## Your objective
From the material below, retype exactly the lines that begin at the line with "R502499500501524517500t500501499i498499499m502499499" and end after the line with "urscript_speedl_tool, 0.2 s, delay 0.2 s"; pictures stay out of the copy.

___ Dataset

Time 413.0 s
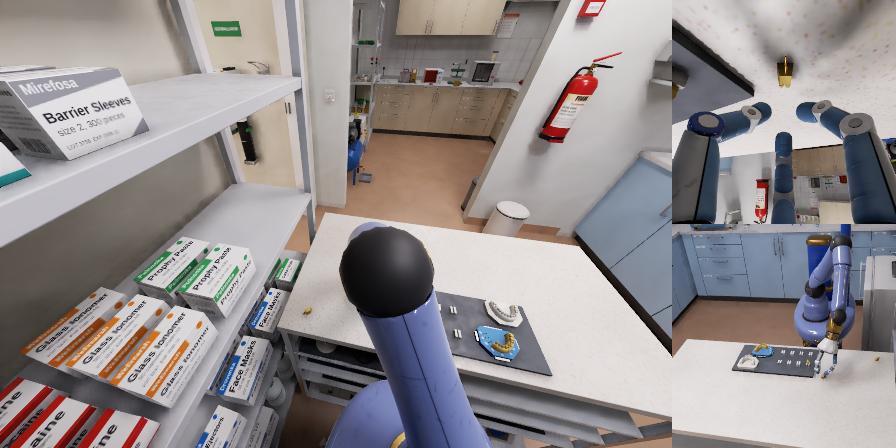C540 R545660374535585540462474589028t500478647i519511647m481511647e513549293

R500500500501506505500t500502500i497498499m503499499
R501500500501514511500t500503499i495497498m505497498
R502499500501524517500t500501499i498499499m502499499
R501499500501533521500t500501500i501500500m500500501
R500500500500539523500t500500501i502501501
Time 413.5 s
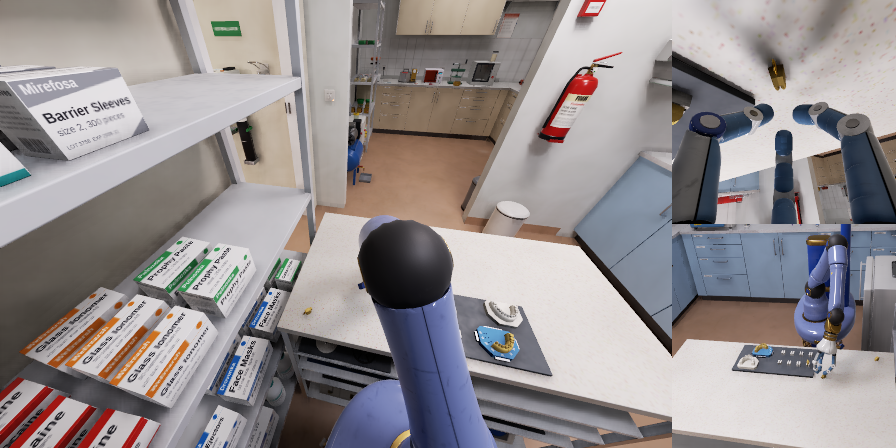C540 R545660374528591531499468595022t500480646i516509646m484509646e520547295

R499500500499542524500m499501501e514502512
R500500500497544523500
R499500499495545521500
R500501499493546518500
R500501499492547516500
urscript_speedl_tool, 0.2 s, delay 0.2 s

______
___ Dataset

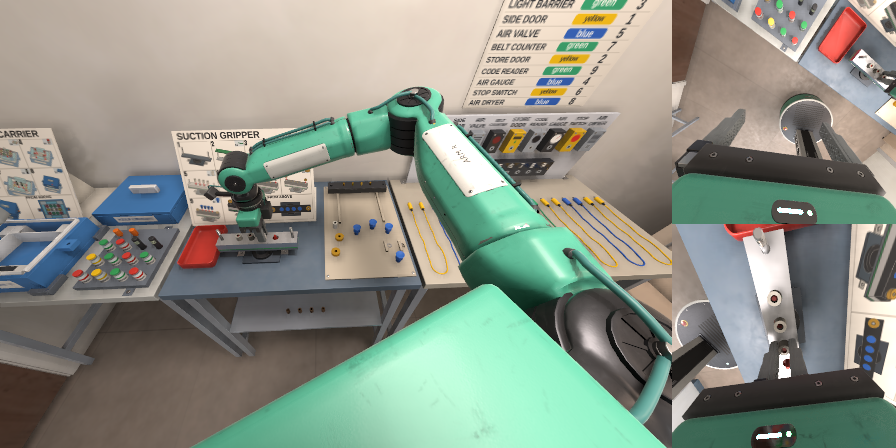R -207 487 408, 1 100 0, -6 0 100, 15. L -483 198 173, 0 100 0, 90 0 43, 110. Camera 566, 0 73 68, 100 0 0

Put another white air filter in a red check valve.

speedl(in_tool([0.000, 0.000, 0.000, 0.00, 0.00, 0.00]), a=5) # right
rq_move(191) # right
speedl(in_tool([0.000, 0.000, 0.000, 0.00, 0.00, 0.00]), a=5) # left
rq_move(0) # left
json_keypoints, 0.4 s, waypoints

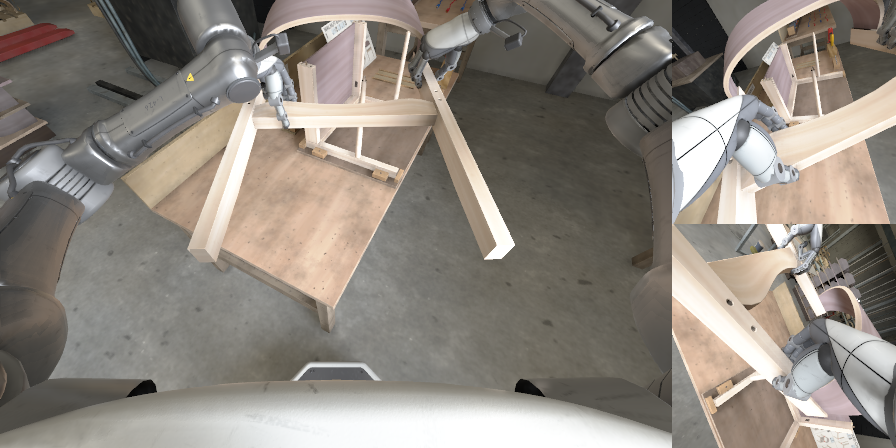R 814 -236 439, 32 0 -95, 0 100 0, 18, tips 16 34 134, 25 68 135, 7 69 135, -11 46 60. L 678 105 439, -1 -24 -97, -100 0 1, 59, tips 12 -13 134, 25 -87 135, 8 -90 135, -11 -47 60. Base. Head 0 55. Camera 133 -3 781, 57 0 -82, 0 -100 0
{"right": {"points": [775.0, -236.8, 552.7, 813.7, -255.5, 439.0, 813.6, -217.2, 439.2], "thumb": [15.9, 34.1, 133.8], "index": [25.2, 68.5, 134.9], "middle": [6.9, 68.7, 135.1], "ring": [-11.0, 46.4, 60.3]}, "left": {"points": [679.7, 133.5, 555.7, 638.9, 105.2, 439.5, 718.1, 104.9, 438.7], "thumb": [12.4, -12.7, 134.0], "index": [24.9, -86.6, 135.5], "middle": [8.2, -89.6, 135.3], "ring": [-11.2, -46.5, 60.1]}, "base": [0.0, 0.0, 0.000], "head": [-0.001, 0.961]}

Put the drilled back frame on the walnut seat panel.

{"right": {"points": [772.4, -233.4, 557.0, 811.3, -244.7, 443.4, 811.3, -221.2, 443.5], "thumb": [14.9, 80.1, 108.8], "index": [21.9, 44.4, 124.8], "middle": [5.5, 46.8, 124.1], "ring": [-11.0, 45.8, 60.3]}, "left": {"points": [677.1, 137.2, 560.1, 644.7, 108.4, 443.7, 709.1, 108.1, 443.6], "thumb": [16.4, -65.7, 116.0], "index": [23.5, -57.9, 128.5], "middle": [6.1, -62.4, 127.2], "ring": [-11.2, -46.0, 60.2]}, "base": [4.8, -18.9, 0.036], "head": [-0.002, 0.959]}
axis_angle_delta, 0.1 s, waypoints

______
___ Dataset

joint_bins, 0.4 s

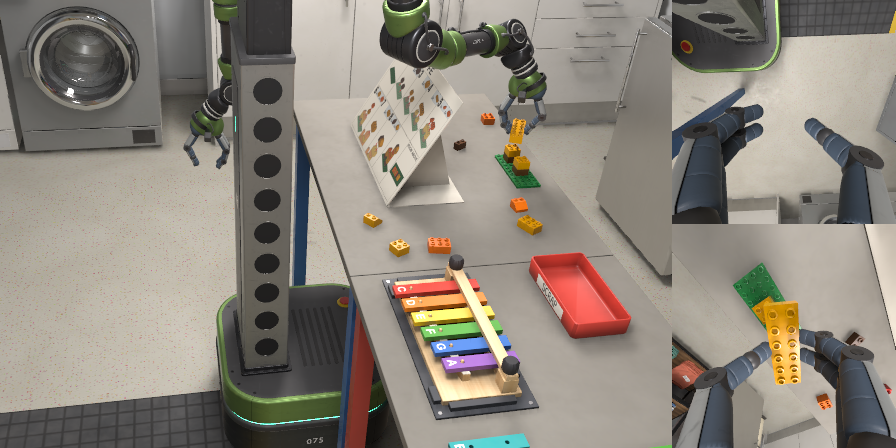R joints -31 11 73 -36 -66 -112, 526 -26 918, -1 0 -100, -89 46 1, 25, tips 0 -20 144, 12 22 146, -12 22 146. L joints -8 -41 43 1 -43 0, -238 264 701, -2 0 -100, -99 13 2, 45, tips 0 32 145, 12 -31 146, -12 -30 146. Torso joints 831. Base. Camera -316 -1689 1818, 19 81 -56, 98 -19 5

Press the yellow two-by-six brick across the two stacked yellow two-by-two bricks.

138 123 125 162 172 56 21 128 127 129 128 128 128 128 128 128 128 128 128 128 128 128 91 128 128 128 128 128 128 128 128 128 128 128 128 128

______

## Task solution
R502499500501524517500t500501499i498499499m502499499
R501499500501533521500t500501500i501500500m500500501
R500500500500539523500t500500501i502501501
Time 413.5 s
C540 R545660374528591531499468595022t500480646i516509646m484509646e520547295

R499500500499542524500m499501501e514502512
R500500500497544523500
R499500499495545521500
R500501499493546518500
R500501499492547516500
urscript_speedl_tool, 0.2 s, delay 0.2 s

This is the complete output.